В тот день к скверной первоапрельской шутке присоединилась, будто зловеще напоминая о ней, новая плохая примета: открывая шампанское, Он до крови порезал палец. «Плохая примета», — подумала Она, унимая ему кровь. То же подумали и гости.

Потом они провожали гостей по уснувшим, залитым лунным светом улицам. А улицы южных городов — это аллеи. Уличный асфальт блестел и сверкал под луною как река.

Проводив, они целовались лирической этой ночью у памятника Долгорукому и оба переполнены были влюбленностью и обсуждали, не обвенчаться ли им теперь же в церкви, но решили отложить венчание до возвращения домой, чтобы обряд свершил его отец.

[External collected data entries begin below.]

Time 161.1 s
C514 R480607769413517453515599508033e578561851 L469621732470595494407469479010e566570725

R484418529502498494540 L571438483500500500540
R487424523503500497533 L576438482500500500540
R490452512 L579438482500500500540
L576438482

«Плохая примета» в их медовый месяц просовывала мерзкий нос и в дальнейшей их совместной жизни. Часто ссорились. Обманное первое апреля и кровопускание во время свадьбы как бы стало предупреждением дальнейших событий совместной жизни. И хотя они условились датой своего соединения считать не обманное первое апреля, а день их «именинной свадьбы» — 21 августа, все-таки обмануть судьбу никак не удавалось.

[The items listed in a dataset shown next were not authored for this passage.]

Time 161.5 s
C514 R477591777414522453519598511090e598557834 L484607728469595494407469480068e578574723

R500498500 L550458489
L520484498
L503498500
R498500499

Вскоре после августовских «именин» Отдел пропаганды дал отпуска нескольким сотрудникам, в том числе и ей, и отправил их в Евпаторию. Он остался в Семфирополе делать газету, Она уехала к любимому морю, в знакомую Евпаторию, где в юности, больная спондилитом, три года подряд проводила лето в костнотуберкулезном санатории «Таласа». Евпатория снова предстала как горячий подсолнух на низменном побережье, но… Набережная, где прежде по вечерам под музыку гуляли нарядные люди, была пустынной, санатории (и «Таласа») лежали в развалинах после десанта. Побережье было сплошь минировано, кроме отдельных узких огороженных участков, где купаться было безопасно. Отпускников поселили на окраине, рядом с Майнаками в большом саду, видимо, прежде принадлежавшему совхозу, с разбросанными в нем летними домиками-павильонами. В одном из них, отдельно от всех, поселилась Она. Вокруг был абрикосовый, теперь ничей, сад и бахчи… Ветви гнулись до земли от тяжести уже созревших оранжевых как солнце персиков, огромных — с кулак… На бахче лежали мощные плети с тоже огромными фиолетовыми баклажанами. Жителей не было видно, но порою, пугая, между деревьями мелькали немцы в касках и с оружием — проводили какие-то учения.

Совсем рядом с садом и морем серебром сверкало Майнакское целебное рапное озеро — болото, перенасыщенное солями, в виде неглубоких многочисленных луж, в них кишели какие-то красноватые червячки.

Она была уже беременна, но еще не знала этого — «аменорея военного времени» не дала этого ощутить — и, памятуя о былом спондилите, ложилась ничком в горячие целебные лужи и подолгу лежала, следя за облаками, сверху обжигаемая солнцем. Лежала подолгу, без обращения к врачам, конечно. На обратном пути ее впервые стошнило, показалась кровь. Доктор уже в городе диагностировал беременность.